Tous les samedis soirs, trois couples du même âge, qui ont un ou deux enfants, eux aussi sensiblement du même âge, se retrouvent dans la maison des uns ou des autres. Sont aussi invités des célibataires, familiers ou parents des puissances invitantes, en général deux ou trois, et parfois un autre couple, des nouveaux, qui seront intégrés au cycle des dîners s’ils réussissent le passage.
Des règles implicites s’installent: chaque invité ou chaque couple apporte un dessert, ou une entrée, ou une bouteille de vin, le plat principal étant du ressort des maîtres de maison, généralement l’épouse, car en ces années 70 les hommes ne se risquent pas dans les cuisines, sauf pour y déboucher le vin. Tourtes et tartes, faciles à transporter et à réchauffer, sont les plats les plus fréquemment apportés par les couples plus âgés. Les plus jeunes apportent des salades composées à base de riz, de tomates et de thon en boîte.
Un peu moins souvent, disons une fois par mois quand il fait suffisamment beau, une sorte de réception, mais informelle en jeans et baskets, est organisée chez un couple vivant dans une maison à la campagne, autour d’un barbecue, sous prétexte d’un anniversaire, ou juste parce que ça leur fait plaisir. Tous les jeunes profs du collège sont invités, et aussi les instits, les pions, et certains copains ou cousins. Le garagiste en santiags, qui joue de la musique, par exemple. On se retrouve vite à une bonne trentaine. S’il pleut, on peut s’abriter dans les anciennes étables qui bordent la cour. Ça a un air de vacances, on fume, on boit (de la sangria, du vin, de la bière, des sodas, des mélanges, du Chivas, du Ricard), on mange (des grillades, des saucisses, du pâté, des cacahuètes, des chips, des salades composées, des crêpes ou des tartes), chacun pioche comme il veut.
Philippe Rancillac ne connaît personne ici. Sauf ses collègues et en dehors de ce cercle, René Desormeaux, l’adjoint au maire, qui lui a fait attribuer l’appartement qu’il occupe avec Béatrice. René les a même hébergés pendant quelques jours lorsque Philippe est arrivé avec sa toute jeune femme fin août dans ce bourg. Il a été muté après que sa conduite a été jugée incompatible avec le maintien dans le poste qu’il occupait jusqu’alors au lycée d’Angoulême. Il a donc accepté la première invitation, celle du deuxième samedi après la rentrée, avec plaisir. Ce sera une occasion de faire connaissance, de se détendre, d’écouter de la musique, de danser, peut-être de vivre un bon moment. Et de sortir Béatrice.
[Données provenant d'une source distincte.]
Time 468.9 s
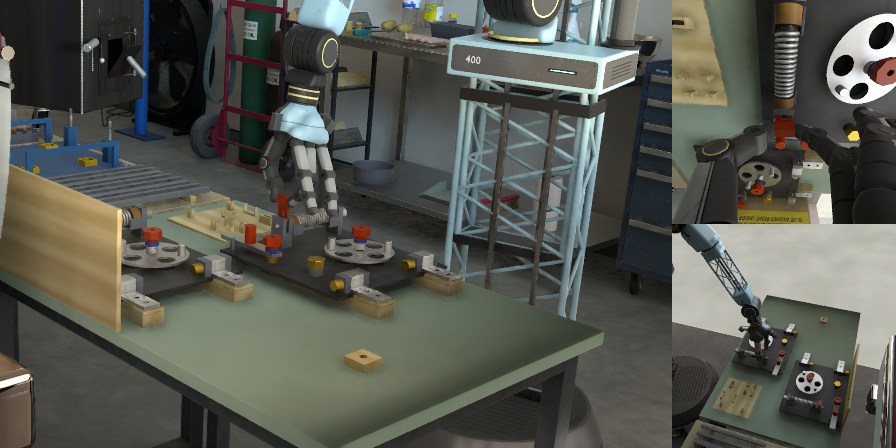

Elle sera contente de se faire des amis, elle qui n’est pratiquement pas sortie de l’appartement, sinon pour faire les courses.
De fait, c’était une sorte de réunion de tous les jeunes profs récemment nommés, nombreux dans ce collège du Nord de la France. À part une poignée de natifs de la région, tous exilés comme lui, tous venus d’une académie éloignée, nommés ici en premier poste. Les plus anciens sont là depuis deux ou trois ans. Tous attendent leur mutation, le retour au pays. Il y avait peu à manger (ces jeunes transplantés n’ont pas encore découvert les joies de la cuisine), mais beaucoup à boire (il est plus facile d’acheter une bouteille). Quant à la musique… Marc, le prof de maths qui a lancé l’invitation, n’a pas beaucoup de disques, du classique surtout, et rien de bien joyeux, des trucs sur lesquels personne ne peut vraiment danser. La conversation a tourné très vite autour de l’hiver à passer dans cette cambrousse, le climat déprimant (il ne fait que pleuvoir ici, le soleil, ils connaissent pas?) et la mut’ qui n’arrive pas.
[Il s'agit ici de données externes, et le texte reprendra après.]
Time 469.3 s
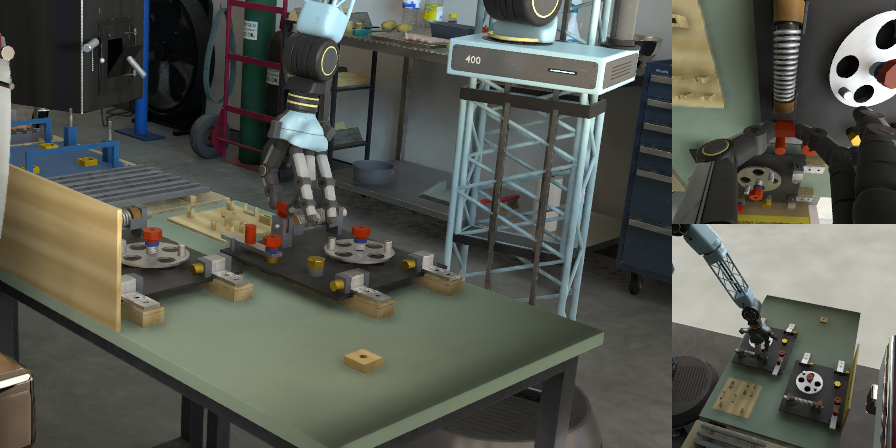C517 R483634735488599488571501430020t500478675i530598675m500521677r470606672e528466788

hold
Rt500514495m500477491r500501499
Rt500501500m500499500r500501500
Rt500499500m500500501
Béatrice s’ennuie dans cette soirée. Ils forment un groupe de profs, et elle se sent toujours une élève. Elle ne participe pas à la discussion. Que pourrait-elle dire? Philippe boit trop, elle s’en rend compte: il a posé une bouteille à côté de lui, au bout du canapé, il a déjà rempli son verre plusieurs fois, la bouteille est presque vide, et il s’énerve de plus en plus. Il ne l’a pas regardée depuis qu’ils sont arrivés. Il est parti à discuter et à boire et l’a laissée en plan au milieu de ces gens qu’elle ne connaît qu’à peine. Elle n’aime pas la façon dont certains garçons la regardent, et les filles la prennent de haut. À l’exception de Martine, la prof de gym, avec qui elle a parlé hand-ball. Impressionnante, la fille, elle jouait en national! elle lui a proposé de venir s’entraîner le mardi soir. On joue entre nous, juste pour le plaisir. T’inquiète pas pour le niveau. Tu jouais dans l’équipe de ton lycée? alors, ça ira. Viens, on rigole bien entre filles, et ça te fera une sortie. Mais elle est partie de bonne heure et cette soirée s’éternise. Béatrice aimerait rentrer. Philippe parle de plus en plus fort, leur dit qu’ils sont des brêles, que s’ils veulent rentrer, ben, c’est simple, il n’y a qu’à le faire. Allez, debout! on monte dans les bagnoles et on prend l’autoroute, l’entrée, c’est juste à côté! et on rentre! allez, debout, on y va! Il a repoussé sa femme quand elle a essayé de le calmer. Finalement, un des gars l’a pris par l’épaule et emmené dehors, Philippe s’est effondré et s’est mis à pleurer… On l’a entendu vomir dans la cour. Les filles, un peu choquées, ont parlé de faire du café, mais beaucoup se sont tirées. Après une ou deux tasses de café, Marc a préféré ramener Philippe, qui avait un peu dessoulé, et Béatrice, qui était très pâle et semblait complètement perdue.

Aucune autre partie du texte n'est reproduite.